Hugh Hazelton, José Antonio Giménez-Micó and Goretti Ramírez, three professors in the Department of Classics, Modern Languages and Linguistics, have organized Dis/ Location: Writing Exile/Migrancy/Nomadism/Bordercrossing.
Hazelton said, “Due to the timeliness of the topic and to the conference's multilingual format, it is shaping up to be a major event.”
The colloquium will include academic papers and readings of original work. Participants will present in English, Spanish, or French, and the work under discussion is from Latin America, Canada, Europe, the U.S.A., Australia, Africa and the Orient.
The distinguished Argentine-Canadian writer, scholar and visual artist Nela Rio will give the keynote address on today in Room H-767, starting at 10:30 a.m.
Two other writers who will speak are Nora Strejilevich, from San Diego State University, and Luis Torres, a Chilean who has settled in Canada. Strejilevich will talk about Exile as a Site of Creativity on Friday at 11:50 a.m. at H-767; Torres will discuss Exile and Community in Literary Works at 12:10 p.m. on Saturday in H-767.

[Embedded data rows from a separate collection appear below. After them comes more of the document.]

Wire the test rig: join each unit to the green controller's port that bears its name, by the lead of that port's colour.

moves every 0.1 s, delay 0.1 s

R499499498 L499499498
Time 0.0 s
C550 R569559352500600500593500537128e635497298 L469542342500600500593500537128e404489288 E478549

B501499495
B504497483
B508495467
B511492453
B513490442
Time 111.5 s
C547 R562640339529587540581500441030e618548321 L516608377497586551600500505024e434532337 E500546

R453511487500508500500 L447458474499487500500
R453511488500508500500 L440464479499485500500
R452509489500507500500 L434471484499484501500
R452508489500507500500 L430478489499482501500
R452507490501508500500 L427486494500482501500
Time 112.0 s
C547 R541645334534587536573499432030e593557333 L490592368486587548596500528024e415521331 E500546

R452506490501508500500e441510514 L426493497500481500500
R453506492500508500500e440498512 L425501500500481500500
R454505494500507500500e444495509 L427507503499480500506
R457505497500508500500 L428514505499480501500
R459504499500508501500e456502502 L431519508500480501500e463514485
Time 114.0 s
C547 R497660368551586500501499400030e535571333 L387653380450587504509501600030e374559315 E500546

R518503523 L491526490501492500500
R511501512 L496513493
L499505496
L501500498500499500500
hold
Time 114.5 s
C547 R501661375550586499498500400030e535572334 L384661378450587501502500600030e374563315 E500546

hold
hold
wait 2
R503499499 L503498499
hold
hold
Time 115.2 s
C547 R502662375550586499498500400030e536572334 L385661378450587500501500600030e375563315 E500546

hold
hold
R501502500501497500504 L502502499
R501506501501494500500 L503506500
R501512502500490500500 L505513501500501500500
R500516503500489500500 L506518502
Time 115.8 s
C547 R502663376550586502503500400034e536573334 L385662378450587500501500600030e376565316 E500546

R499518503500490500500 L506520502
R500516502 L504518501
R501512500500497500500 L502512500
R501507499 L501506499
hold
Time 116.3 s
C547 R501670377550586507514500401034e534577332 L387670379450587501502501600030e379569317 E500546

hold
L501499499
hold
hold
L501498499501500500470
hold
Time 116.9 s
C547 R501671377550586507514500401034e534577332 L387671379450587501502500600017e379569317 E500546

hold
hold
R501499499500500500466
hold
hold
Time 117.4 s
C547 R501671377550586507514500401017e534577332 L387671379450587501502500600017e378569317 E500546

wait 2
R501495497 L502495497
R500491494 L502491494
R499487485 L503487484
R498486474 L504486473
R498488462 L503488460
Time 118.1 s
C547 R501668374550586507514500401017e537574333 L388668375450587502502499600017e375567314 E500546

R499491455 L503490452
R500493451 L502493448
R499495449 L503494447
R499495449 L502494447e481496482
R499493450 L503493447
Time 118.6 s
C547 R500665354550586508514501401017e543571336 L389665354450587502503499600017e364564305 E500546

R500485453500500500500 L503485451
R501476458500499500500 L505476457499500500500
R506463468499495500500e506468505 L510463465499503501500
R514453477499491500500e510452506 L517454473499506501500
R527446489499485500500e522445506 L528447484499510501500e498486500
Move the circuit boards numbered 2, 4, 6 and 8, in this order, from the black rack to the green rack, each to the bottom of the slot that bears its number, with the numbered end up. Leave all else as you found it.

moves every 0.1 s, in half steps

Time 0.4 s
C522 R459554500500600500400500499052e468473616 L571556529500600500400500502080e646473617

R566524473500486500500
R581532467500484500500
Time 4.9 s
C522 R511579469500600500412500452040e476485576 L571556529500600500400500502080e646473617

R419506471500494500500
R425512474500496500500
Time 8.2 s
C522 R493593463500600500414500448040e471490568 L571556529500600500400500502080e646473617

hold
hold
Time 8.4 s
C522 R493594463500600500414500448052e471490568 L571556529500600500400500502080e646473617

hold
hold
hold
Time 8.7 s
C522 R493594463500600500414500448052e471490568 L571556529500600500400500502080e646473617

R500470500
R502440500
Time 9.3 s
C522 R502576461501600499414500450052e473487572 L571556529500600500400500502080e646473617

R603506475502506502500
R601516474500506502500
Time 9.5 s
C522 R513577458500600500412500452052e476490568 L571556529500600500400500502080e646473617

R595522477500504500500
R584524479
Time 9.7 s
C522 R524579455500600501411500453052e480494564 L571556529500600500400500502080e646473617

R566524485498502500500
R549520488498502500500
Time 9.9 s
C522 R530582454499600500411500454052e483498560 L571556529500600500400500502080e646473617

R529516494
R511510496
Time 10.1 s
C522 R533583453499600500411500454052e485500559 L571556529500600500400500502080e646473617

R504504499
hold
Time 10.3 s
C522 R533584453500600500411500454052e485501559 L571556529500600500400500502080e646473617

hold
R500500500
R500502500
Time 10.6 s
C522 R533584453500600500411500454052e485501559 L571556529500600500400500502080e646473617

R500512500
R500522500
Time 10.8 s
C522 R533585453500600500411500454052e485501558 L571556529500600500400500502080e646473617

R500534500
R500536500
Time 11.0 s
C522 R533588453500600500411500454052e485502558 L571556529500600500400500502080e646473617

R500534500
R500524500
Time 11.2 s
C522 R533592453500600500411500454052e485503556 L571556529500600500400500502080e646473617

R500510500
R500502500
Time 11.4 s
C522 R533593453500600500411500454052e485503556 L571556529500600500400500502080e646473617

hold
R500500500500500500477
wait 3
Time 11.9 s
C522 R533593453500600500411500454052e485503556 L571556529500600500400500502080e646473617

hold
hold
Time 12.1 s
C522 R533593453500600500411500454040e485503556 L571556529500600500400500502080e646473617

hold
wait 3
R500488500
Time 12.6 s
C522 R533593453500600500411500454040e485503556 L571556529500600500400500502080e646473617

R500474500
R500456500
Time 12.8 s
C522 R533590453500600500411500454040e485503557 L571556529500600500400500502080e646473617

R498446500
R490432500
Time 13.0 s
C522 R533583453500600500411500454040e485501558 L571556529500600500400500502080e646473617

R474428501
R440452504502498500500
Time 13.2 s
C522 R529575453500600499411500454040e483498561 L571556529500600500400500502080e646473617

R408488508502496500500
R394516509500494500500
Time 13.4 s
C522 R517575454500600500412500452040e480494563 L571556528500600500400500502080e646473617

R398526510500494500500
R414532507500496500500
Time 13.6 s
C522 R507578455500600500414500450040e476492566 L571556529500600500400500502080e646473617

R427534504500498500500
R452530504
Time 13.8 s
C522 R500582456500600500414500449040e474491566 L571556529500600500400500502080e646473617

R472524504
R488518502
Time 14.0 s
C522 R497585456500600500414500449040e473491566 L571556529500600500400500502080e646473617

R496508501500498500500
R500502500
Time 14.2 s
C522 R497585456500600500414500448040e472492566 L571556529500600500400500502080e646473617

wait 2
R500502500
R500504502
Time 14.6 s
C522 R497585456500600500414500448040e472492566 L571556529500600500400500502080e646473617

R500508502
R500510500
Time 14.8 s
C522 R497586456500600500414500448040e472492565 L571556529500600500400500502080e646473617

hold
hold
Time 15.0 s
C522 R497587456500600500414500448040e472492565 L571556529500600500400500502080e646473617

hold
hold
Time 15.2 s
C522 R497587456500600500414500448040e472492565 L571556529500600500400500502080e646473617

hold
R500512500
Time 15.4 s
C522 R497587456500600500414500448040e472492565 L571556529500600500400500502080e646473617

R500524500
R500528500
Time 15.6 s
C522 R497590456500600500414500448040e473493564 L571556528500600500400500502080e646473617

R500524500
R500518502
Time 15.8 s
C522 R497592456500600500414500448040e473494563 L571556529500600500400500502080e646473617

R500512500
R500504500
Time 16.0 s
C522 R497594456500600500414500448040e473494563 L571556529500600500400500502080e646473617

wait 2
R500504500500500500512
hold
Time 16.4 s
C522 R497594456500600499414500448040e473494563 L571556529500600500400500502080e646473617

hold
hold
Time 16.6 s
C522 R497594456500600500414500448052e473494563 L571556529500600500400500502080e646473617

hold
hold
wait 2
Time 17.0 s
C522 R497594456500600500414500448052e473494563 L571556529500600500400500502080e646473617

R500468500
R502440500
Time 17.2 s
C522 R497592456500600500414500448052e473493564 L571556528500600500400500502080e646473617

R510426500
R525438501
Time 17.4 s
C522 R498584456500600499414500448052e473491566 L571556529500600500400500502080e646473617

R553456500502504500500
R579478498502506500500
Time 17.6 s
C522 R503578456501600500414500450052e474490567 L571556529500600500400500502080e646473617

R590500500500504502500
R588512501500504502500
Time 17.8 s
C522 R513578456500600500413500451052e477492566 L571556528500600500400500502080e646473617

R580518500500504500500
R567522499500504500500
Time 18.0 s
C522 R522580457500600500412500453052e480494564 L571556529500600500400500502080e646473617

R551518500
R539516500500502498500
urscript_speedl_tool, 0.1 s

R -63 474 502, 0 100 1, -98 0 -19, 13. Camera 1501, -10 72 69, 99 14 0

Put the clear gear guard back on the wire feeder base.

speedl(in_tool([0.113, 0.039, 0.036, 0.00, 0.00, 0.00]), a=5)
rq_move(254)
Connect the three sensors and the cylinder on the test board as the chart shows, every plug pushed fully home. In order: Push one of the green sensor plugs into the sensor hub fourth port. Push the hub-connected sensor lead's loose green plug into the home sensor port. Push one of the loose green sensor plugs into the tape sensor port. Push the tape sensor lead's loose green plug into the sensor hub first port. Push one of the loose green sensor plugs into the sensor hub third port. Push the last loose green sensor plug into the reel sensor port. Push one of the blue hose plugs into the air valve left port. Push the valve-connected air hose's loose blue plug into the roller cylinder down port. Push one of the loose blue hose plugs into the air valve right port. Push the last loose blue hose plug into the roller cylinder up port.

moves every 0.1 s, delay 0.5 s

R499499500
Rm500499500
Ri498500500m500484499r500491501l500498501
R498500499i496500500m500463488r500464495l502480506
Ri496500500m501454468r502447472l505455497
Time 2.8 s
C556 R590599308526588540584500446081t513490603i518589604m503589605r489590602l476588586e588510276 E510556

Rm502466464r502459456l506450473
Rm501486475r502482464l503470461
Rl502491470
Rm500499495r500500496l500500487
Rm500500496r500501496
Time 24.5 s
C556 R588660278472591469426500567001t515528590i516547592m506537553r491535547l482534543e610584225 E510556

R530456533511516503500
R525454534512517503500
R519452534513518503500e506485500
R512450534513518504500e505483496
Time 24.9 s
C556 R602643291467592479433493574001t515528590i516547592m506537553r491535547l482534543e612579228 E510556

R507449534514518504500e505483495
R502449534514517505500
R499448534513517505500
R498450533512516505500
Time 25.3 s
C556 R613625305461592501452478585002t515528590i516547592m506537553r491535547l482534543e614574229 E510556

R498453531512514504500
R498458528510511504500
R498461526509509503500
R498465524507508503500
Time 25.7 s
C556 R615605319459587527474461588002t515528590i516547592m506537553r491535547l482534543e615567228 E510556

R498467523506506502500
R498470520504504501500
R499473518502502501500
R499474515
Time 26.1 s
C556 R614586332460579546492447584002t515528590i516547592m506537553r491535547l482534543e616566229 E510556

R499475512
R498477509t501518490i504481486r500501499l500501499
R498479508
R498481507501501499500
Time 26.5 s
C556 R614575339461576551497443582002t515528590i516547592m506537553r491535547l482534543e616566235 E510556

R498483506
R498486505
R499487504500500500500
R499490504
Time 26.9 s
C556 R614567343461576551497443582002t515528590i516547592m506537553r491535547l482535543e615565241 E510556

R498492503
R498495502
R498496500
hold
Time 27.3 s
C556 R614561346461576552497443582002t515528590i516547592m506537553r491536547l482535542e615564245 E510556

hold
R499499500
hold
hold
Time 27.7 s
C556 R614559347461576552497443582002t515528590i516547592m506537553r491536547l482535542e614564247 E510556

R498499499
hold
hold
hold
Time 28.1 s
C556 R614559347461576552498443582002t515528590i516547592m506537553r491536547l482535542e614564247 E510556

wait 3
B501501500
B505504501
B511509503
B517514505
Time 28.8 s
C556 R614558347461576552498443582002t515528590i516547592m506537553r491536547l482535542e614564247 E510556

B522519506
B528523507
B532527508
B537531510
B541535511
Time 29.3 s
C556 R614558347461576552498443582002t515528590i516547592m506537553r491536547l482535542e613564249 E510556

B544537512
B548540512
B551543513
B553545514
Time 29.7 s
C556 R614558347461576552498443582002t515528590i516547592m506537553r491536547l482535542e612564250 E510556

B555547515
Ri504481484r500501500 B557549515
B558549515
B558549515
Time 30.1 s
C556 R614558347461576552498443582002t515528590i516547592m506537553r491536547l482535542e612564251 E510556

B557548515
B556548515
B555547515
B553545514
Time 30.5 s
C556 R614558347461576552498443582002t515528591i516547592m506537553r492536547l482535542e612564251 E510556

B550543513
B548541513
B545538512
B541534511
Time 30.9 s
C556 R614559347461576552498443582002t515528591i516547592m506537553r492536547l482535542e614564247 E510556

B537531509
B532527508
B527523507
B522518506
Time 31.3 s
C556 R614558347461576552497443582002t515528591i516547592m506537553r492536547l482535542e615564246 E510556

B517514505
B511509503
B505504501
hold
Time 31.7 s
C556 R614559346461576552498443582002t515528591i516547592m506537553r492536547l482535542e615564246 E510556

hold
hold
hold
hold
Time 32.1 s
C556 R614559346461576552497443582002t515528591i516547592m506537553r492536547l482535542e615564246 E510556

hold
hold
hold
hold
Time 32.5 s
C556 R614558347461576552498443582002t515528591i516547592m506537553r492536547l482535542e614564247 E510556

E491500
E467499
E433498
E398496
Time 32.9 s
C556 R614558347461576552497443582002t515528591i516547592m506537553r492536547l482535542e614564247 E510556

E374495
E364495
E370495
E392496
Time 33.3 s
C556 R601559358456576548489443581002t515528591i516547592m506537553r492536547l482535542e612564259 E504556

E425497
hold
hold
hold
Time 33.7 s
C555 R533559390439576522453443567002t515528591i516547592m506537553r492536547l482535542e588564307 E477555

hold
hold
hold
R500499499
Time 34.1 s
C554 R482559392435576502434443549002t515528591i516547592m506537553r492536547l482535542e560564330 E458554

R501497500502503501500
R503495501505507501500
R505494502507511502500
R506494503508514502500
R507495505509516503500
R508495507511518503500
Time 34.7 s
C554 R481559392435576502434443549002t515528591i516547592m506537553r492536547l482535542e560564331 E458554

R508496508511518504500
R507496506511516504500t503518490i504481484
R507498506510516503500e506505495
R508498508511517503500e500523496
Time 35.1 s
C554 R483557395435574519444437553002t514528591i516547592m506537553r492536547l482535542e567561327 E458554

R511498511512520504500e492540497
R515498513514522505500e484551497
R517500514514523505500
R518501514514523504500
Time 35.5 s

More highlights include the panels Fronteras, (Friday at 10:25 a.m. in H-763), Figures de l’exil européen (Friday at 5:55 p.m. in H-763), and Entre le Canada et la Chine (Saturday at 5:25 p.m., H-767).
Outspoken Art/Arte Claro, a poetry and art exhibition dedicated to the elimination of violence against women, opened today at noon in H-767.
Dis/Location is sponsored by Concordia, the Department of Classics, Modern Languages and Linguistics, the Hispanic Students Association, the Concordia Student Union, and the multilingual publisher White Dwarf Editions.